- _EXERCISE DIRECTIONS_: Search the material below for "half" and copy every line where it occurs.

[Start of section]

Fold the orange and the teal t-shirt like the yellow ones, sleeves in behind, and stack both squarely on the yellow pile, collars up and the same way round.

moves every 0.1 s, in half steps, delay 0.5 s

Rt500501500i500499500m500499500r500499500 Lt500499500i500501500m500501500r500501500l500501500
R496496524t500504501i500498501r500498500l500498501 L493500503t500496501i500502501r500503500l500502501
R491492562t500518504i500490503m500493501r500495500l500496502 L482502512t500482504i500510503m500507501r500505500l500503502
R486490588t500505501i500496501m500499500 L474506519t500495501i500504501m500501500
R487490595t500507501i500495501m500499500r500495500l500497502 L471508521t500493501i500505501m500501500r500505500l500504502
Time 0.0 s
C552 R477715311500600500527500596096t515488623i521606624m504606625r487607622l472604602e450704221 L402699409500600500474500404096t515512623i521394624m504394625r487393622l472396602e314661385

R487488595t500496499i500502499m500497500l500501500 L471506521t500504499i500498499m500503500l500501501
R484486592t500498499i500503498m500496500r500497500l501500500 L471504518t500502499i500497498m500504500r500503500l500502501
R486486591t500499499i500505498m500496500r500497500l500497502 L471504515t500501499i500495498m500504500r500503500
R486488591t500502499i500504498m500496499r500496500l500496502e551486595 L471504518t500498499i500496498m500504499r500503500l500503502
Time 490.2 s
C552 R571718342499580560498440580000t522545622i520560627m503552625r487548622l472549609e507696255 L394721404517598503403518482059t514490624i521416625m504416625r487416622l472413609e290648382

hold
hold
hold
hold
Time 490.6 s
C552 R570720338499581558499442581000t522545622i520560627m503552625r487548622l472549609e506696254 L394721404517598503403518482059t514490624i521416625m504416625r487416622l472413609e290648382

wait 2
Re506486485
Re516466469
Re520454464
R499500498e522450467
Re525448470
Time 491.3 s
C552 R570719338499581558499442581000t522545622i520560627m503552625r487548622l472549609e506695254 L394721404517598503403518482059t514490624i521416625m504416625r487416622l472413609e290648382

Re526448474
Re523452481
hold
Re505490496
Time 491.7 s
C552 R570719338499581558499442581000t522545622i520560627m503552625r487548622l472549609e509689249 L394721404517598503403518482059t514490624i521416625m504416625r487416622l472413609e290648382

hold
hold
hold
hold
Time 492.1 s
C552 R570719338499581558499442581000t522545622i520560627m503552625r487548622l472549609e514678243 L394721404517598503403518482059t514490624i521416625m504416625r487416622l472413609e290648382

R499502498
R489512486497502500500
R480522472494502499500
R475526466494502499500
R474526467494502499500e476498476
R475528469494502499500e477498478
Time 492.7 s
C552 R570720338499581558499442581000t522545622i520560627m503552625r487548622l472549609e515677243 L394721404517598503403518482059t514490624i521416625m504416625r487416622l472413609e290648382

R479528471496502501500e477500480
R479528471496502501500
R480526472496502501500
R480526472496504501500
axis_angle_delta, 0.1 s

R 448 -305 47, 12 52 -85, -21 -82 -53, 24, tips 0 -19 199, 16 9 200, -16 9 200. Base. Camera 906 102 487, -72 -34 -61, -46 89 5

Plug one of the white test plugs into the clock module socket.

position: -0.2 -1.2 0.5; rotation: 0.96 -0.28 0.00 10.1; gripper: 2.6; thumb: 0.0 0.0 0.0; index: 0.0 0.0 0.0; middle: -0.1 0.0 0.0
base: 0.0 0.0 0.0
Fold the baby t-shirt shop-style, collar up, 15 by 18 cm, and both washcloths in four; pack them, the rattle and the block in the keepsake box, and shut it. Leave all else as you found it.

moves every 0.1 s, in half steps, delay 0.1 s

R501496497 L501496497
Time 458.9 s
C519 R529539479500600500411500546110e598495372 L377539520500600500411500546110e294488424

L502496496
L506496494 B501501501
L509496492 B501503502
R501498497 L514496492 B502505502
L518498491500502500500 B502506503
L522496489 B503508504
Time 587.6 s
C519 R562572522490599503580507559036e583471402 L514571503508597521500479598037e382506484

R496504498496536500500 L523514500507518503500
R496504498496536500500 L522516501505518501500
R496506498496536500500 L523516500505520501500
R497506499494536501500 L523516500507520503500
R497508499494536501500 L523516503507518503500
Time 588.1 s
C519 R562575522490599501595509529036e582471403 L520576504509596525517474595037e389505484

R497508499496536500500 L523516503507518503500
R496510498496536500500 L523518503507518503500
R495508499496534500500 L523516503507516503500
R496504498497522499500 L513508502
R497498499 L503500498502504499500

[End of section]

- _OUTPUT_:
moves every 0.1 s, in half steps, delay 0.5 s
moves every 0.1 s, in half steps, delay 0.1 s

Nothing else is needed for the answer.